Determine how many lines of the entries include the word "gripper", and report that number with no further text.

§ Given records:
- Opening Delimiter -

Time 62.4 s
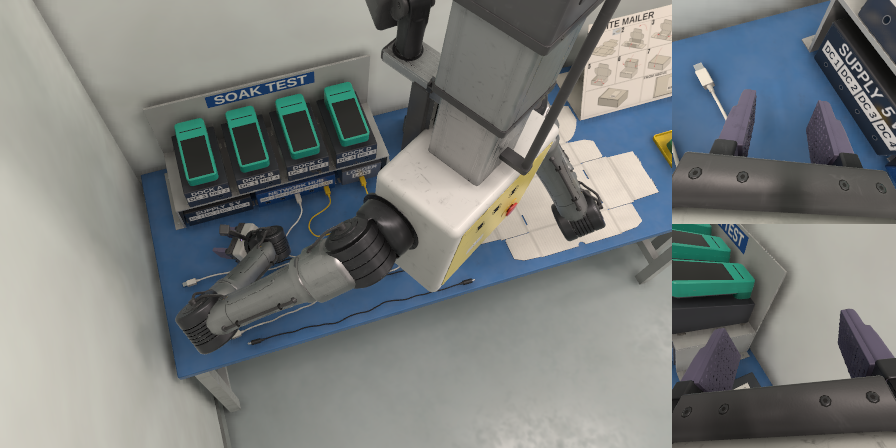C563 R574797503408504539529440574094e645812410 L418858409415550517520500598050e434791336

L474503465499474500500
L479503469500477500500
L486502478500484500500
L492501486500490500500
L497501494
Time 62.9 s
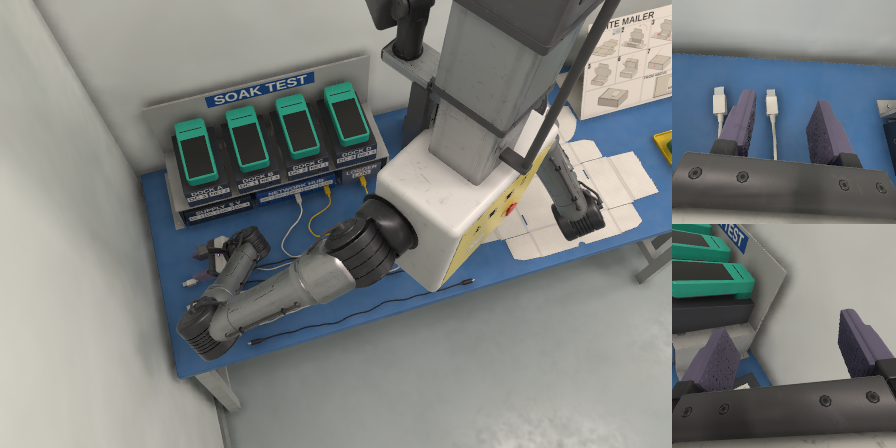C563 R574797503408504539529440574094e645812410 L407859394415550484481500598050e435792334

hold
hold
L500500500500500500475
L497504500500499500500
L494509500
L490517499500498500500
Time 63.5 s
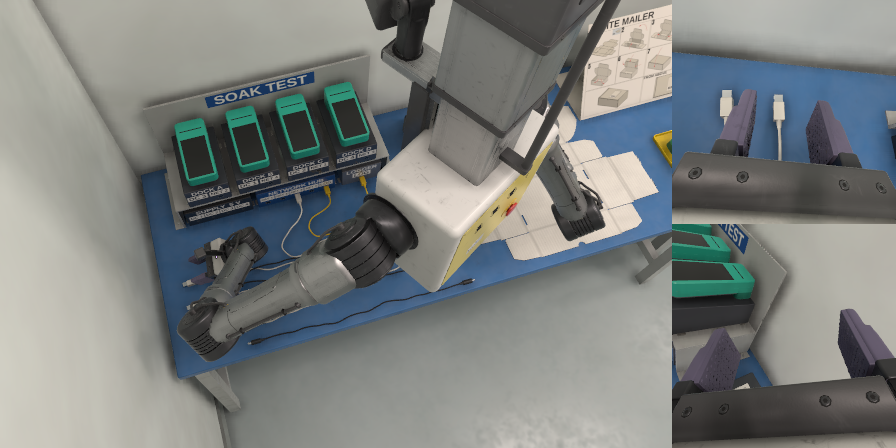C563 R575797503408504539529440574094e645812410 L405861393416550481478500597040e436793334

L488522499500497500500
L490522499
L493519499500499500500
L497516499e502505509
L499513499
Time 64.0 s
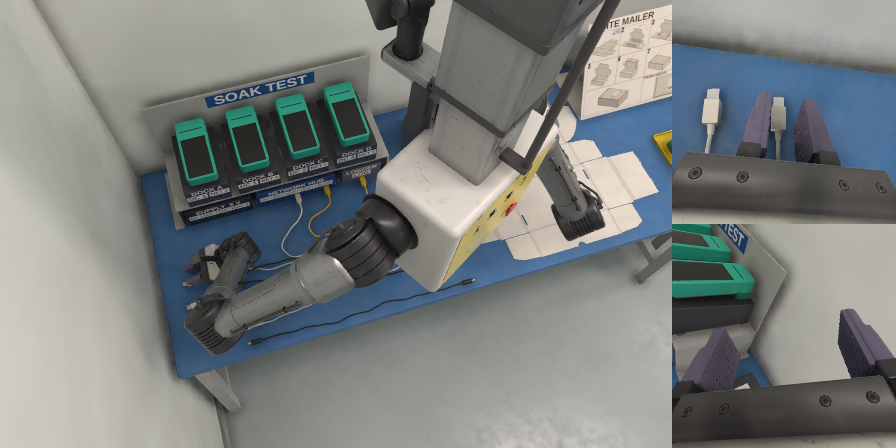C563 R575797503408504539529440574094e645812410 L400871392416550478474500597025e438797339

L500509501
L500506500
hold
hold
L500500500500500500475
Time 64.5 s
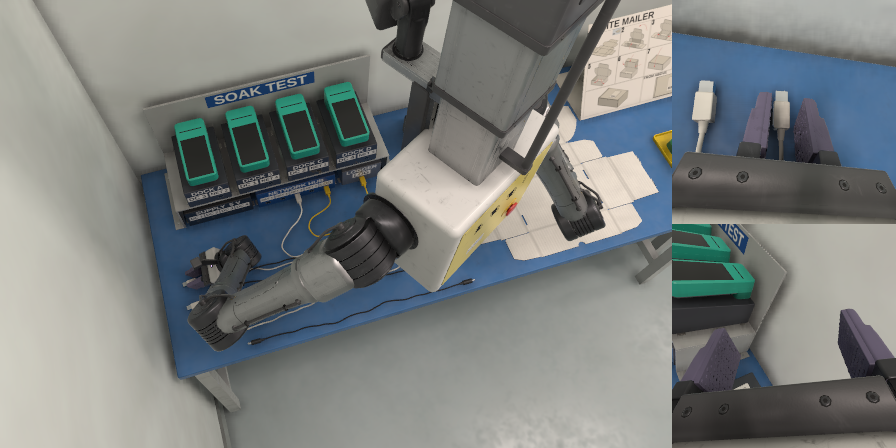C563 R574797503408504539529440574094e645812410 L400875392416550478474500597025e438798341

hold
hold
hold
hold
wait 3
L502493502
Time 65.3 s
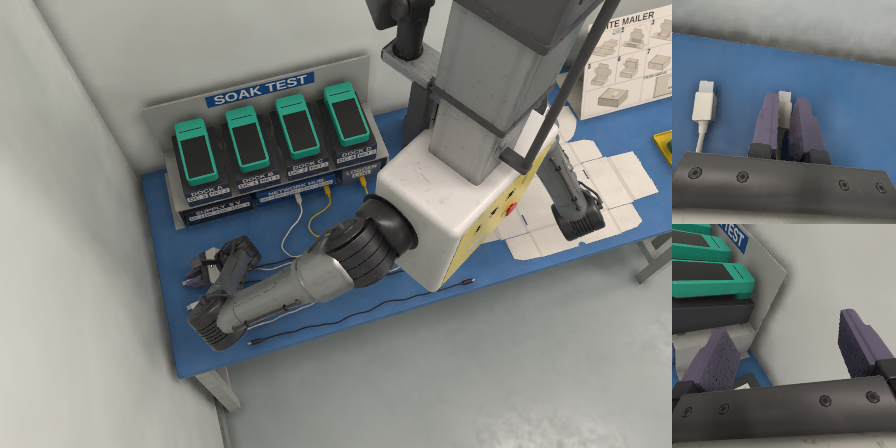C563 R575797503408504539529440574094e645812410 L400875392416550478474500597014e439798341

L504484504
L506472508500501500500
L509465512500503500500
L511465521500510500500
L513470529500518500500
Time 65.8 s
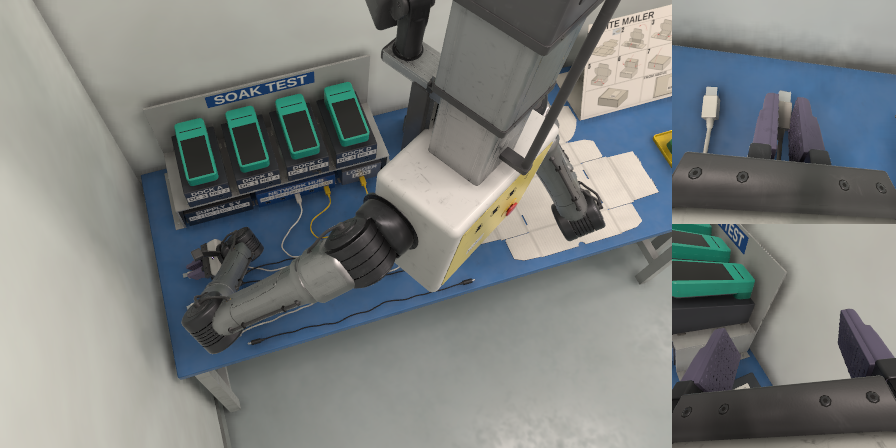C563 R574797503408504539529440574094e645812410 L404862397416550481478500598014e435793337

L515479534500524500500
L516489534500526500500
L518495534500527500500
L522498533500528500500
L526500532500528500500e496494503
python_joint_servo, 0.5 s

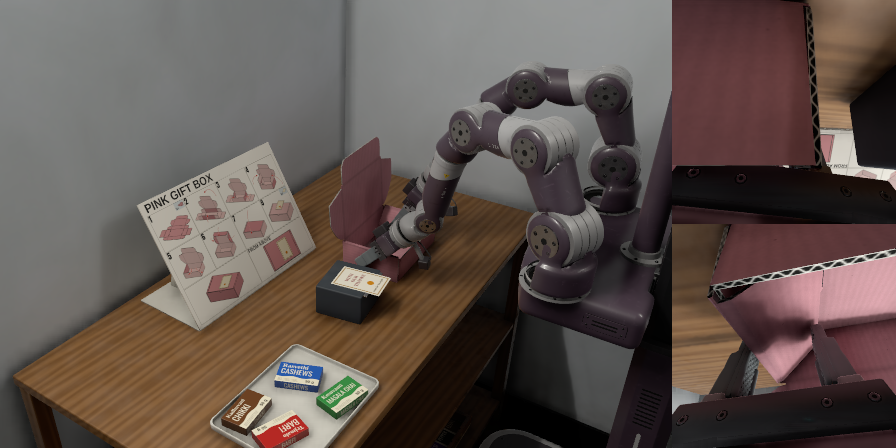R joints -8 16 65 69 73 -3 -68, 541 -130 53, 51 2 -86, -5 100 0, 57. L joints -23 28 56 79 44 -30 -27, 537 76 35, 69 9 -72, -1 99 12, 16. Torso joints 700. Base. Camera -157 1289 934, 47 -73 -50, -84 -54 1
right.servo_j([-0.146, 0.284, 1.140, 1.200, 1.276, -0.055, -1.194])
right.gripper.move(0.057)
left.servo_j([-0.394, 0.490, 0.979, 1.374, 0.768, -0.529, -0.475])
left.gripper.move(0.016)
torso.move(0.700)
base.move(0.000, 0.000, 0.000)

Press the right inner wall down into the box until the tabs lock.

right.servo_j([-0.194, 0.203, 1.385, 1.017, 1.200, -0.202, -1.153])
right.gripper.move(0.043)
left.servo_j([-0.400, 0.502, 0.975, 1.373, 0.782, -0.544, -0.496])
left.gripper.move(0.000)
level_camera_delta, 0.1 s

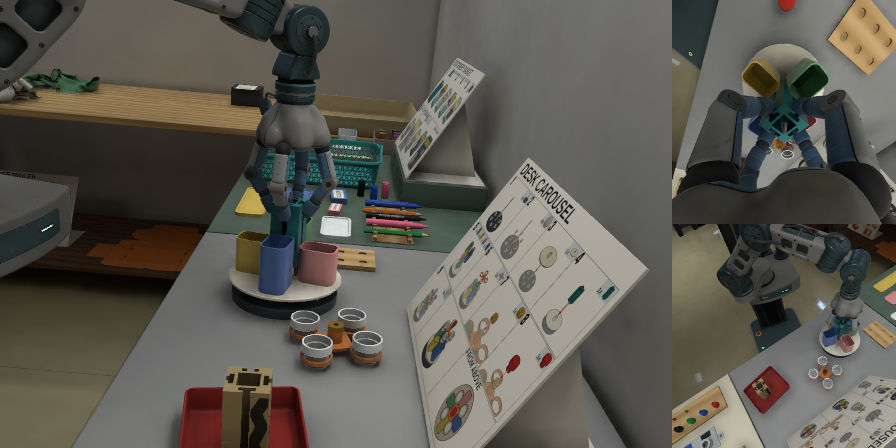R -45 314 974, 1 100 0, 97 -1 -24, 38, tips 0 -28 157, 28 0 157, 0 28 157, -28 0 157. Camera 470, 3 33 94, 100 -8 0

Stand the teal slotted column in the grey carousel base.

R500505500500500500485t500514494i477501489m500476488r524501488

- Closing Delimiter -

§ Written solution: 4